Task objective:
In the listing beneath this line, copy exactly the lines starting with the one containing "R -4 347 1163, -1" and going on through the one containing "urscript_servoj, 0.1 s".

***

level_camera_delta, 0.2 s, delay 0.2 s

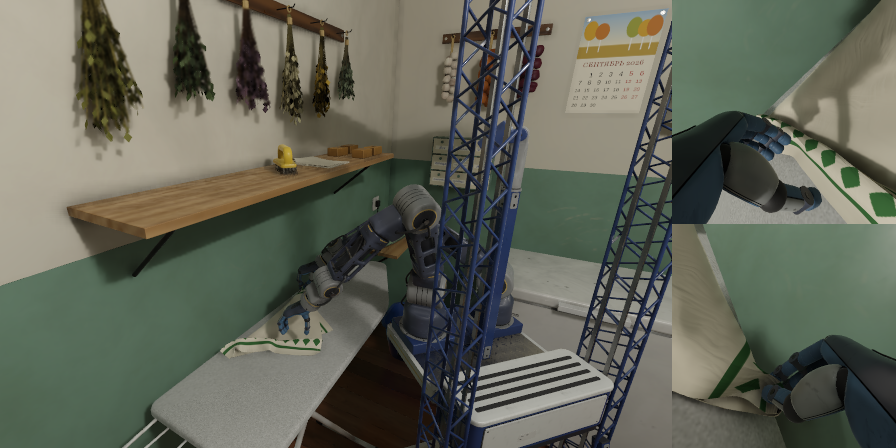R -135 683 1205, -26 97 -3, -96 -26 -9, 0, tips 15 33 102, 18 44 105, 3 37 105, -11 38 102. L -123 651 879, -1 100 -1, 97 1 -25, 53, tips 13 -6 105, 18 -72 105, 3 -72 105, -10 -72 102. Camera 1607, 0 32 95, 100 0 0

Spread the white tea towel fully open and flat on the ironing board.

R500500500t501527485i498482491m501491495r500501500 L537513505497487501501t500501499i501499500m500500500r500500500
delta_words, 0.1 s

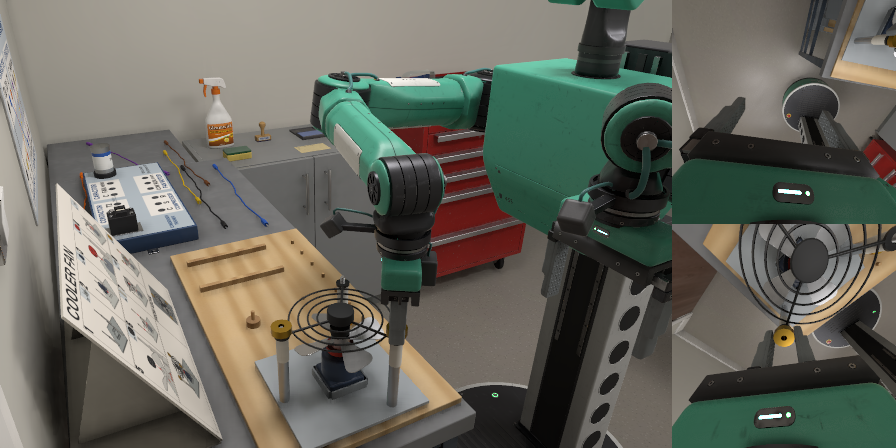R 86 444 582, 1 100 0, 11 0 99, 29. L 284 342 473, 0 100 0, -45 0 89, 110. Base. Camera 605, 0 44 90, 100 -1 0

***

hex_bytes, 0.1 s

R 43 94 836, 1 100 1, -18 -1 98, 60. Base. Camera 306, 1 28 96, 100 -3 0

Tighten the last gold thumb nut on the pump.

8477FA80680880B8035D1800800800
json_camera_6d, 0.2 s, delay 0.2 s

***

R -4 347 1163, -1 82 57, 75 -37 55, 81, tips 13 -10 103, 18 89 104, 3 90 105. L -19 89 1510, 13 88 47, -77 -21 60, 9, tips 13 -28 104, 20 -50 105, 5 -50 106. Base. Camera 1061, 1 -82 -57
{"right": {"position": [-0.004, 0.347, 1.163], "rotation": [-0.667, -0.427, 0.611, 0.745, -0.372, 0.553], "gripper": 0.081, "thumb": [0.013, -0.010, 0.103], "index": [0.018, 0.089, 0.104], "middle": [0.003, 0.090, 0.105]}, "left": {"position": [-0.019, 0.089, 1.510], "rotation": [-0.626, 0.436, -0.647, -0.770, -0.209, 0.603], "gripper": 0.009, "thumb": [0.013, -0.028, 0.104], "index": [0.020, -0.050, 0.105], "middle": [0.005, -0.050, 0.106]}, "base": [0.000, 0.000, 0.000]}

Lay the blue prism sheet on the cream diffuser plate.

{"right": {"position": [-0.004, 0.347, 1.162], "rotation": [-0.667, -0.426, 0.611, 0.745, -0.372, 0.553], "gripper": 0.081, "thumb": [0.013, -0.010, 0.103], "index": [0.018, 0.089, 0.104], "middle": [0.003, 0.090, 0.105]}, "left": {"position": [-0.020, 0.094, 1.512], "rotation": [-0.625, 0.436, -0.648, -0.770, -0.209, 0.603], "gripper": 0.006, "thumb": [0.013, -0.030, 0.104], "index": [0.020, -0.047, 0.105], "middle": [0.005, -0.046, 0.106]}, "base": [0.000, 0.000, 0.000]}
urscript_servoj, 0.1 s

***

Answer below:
R -4 347 1163, -1 82 57, 75 -37 55, 81, tips 13 -10 103, 18 89 104, 3 90 105. L -19 89 1510, 13 88 47, -77 -21 60, 9, tips 13 -28 104, 20 -50 105, 5 -50 106. Base. Camera 1061, 1 -82 -57
{"right": {"position": [-0.004, 0.347, 1.163], "rotation": [-0.667, -0.427, 0.611, 0.745, -0.372, 0.553], "gripper": 0.081, "thumb": [0.013, -0.010, 0.103], "index": [0.018, 0.089, 0.104], "middle": [0.003, 0.090, 0.105]}, "left": {"position": [-0.019, 0.089, 1.510], "rotation": [-0.626, 0.436, -0.647, -0.770, -0.209, 0.603], "gripper": 0.009, "thumb": [0.013, -0.028, 0.104], "index": [0.020, -0.050, 0.105], "middle": [0.005, -0.050, 0.106]}, "base": [0.000, 0.000, 0.000]}

Lay the blue prism sheet on the cream diffuser plate.

{"right": {"position": [-0.004, 0.347, 1.162], "rotation": [-0.667, -0.426, 0.611, 0.745, -0.372, 0.553], "gripper": 0.081, "thumb": [0.013, -0.010, 0.103], "index": [0.018, 0.089, 0.104], "middle": [0.003, 0.090, 0.105]}, "left": {"position": [-0.020, 0.094, 1.512], "rotation": [-0.625, 0.436, -0.648, -0.770, -0.209, 0.603], "gripper": 0.006, "thumb": [0.013, -0.030, 0.104], "index": [0.020, -0.047, 0.105], "middle": [0.005, -0.046, 0.106]}, "base": [0.000, 0.000, 0.000]}
urscript_servoj, 0.1 s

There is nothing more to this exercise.